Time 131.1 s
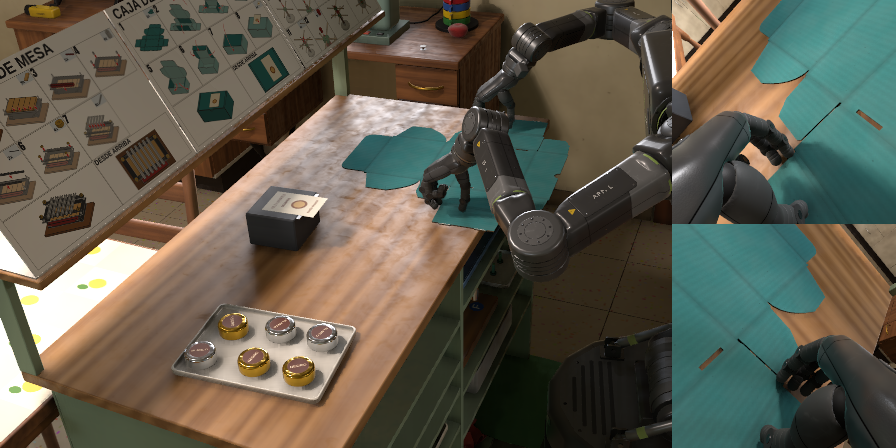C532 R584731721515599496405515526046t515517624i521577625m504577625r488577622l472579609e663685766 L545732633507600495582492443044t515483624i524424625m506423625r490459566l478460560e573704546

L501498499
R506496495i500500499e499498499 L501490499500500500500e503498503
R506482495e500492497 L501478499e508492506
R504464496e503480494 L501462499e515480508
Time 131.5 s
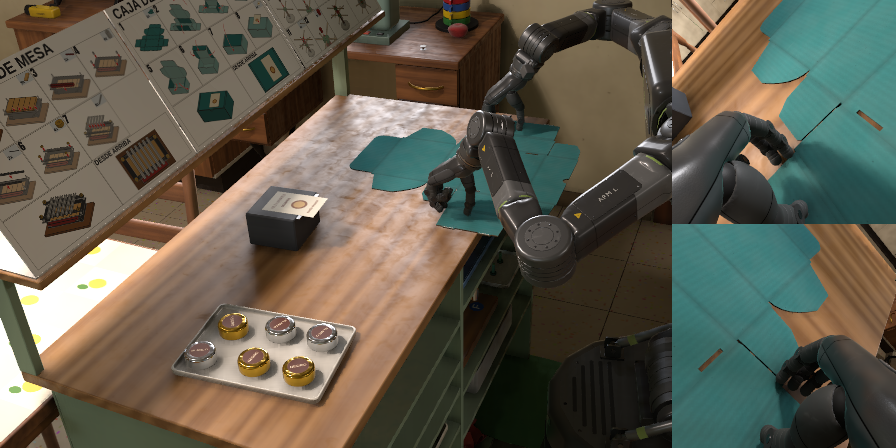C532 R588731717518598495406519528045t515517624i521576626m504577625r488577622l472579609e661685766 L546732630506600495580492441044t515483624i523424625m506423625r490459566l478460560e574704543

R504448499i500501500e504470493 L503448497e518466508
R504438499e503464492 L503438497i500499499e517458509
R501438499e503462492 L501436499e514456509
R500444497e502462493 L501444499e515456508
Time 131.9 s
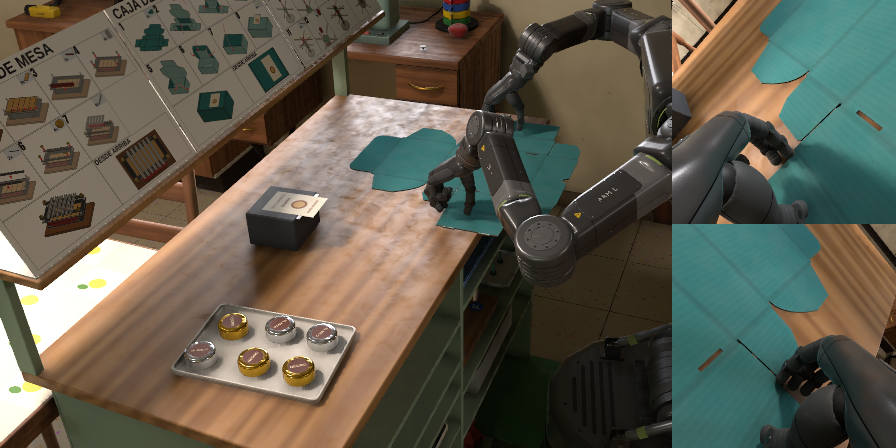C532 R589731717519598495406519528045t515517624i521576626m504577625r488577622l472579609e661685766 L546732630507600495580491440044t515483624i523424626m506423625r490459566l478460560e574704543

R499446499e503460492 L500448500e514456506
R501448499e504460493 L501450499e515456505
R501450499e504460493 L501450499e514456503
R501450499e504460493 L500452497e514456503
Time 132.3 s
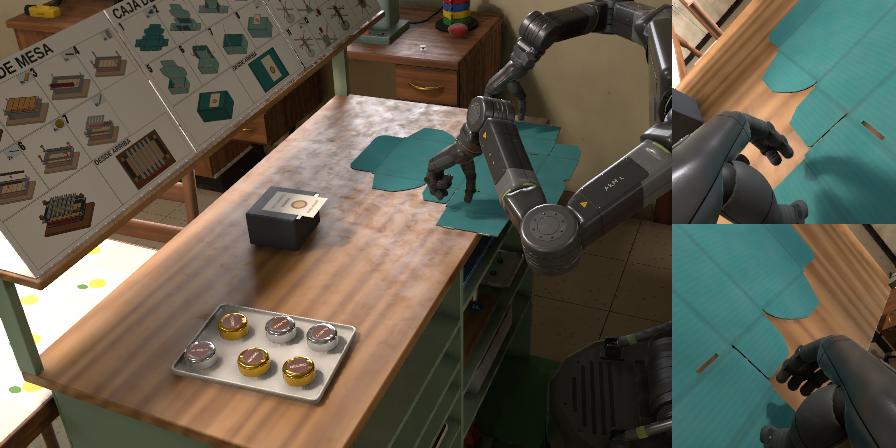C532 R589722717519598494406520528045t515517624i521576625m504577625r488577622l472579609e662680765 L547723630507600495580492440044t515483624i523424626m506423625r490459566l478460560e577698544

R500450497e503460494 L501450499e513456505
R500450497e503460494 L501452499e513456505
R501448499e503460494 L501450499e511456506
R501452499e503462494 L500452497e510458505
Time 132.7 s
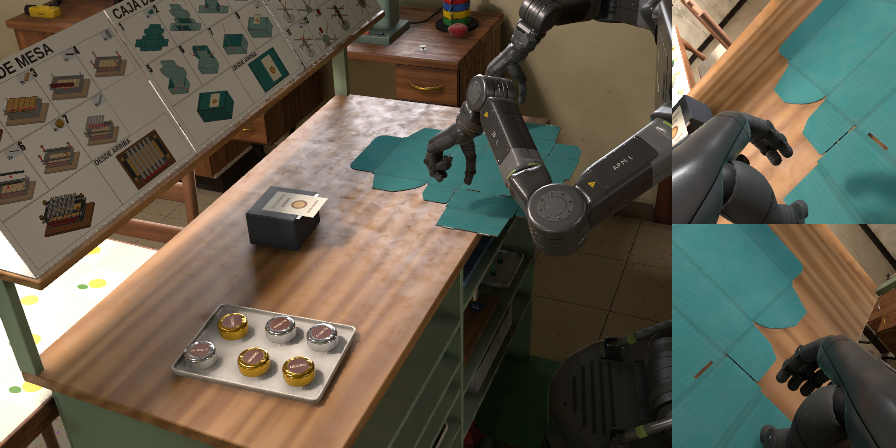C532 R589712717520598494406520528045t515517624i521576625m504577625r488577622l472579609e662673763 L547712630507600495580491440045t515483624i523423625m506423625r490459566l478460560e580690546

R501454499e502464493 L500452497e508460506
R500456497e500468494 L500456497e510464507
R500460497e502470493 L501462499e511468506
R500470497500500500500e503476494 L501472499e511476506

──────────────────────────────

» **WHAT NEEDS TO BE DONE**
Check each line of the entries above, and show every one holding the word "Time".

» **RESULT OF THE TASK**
Time 131.1 s
Time 131.5 s
Time 131.9 s
Time 132.3 s
Time 132.7 s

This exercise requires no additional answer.